The record was developed over seven years, with the London-based MacFarlane stockpiling musical ideas during lockdown while exchanging words and sounds with Graham. The Cure’s Robert Smith, by now a longtime close friend of the band, provided invaluable input on the demos and guested on the record, supplying extra guitars on ‘WAITING FOR THE PHONE CALL’, guitars/“Tron keys” on ‘DEAD FLOWERS’ and six-string bass on ‘BACK TO FOURTEEN’. “Then we had to piece together a band,” says Andy, with THE TWILIGHT SAD now centred on him and James after former bandmates were drawn away by life commitments. Sometime Arab Strap player David Jeans and Mogwai live team-member Alex Mackay play drums and bass respectively, while the album was produced by MacFarlane at Willesden’s Battery Studios – a location rich in cherished Cure history, notably – with additional production from Andy Savours (My Bloody Valentine) and mixing by Chris Coady (Slowdive).
The recording, says Andy, was quick: “within just a two-week period, because we knew what we were after.” What emerged pays testimony to the duo’s tight-bonded sense of purpose. “I just trust him so much,” says James. “The process of physically making the record was a pretty joyous one, to be honest. We pushed ourselves. And seeing one of my friends at the top of his game – I really enjoyed watching Andy flourish.

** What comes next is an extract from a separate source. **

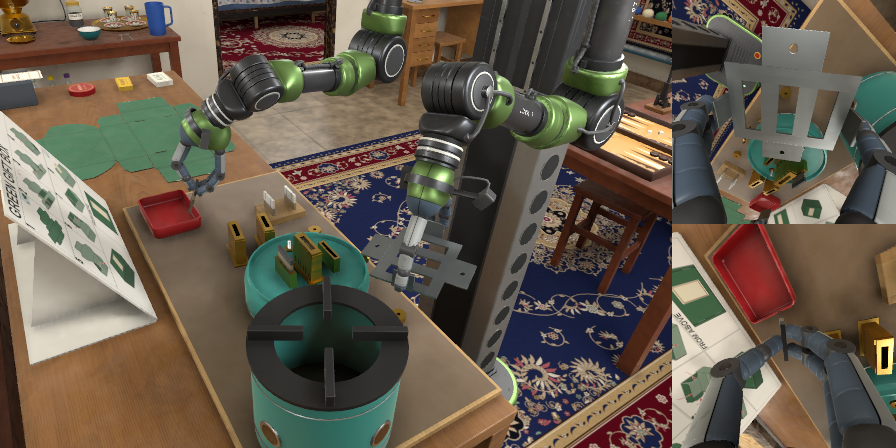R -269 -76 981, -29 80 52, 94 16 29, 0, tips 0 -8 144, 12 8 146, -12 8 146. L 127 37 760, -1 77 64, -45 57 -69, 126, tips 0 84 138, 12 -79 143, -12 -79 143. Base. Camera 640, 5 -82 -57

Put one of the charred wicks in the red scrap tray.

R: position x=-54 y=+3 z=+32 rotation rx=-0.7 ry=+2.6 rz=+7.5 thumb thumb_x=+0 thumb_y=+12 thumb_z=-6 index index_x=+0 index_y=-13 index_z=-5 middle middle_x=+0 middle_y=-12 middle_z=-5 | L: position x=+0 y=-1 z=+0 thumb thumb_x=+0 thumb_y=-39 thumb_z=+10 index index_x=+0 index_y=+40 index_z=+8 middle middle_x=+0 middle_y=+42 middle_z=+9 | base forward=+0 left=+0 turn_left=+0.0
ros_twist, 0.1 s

The result is a pinnacle for THE TWILIGHT SAD in a career of tremendous integrity and artistry. Former school friends, they made a potent debut with the elemental and achingly real reflections of Fourteen Autumns & Fifteen Winters (2007). Forget the Night Ahead (2009) and No One Can Ever Know (2012) crystallised their capacity for mood and melancholy while flexing their boundaries, before Nobody Wants to Be Here and Nobody Wants to Leave (2014) tethered their hypnotic strengths to refined melodies. IT WON/T BE LIKE THIS ALL THE TIME (2019) developed and showcased this songwriting craft with passion and precision, while touring with The Cure brought their combined facility for noise and emotion to ever-growing audiences.

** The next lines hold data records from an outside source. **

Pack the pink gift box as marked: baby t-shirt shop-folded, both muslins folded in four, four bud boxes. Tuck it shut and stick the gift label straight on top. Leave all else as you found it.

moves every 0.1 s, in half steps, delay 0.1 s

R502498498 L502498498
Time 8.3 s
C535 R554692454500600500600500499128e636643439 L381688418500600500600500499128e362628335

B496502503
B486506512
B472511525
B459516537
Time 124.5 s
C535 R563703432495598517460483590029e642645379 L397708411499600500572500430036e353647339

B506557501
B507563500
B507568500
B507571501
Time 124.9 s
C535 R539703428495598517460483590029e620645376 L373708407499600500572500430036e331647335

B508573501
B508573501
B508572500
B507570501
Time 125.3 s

These qualities are at their most focused, forceful and purposeful on IT’S THE LONG GOODBYE, a record that honours THE TWILIGHT SAD’s ability to turn lived experience into fully felt music. “To know that I’m saying things that connect with other people, that’s such a powerful thing,” says James. “I want to be a relatable person that talks about things that can happen and give an opportunity for people to go, well, you’re not alone. I want people to be able to listen to this record and hear that it comes from a place of raw emotion. The album is an opportunity to share my experience and move forward with my life. It’s giving me something no one else could, and will continue to no matter what people think of it and what is seen to be a success in other people’s eyes. In my eyes it’s a success because it exists and is living proof of a very human experience.”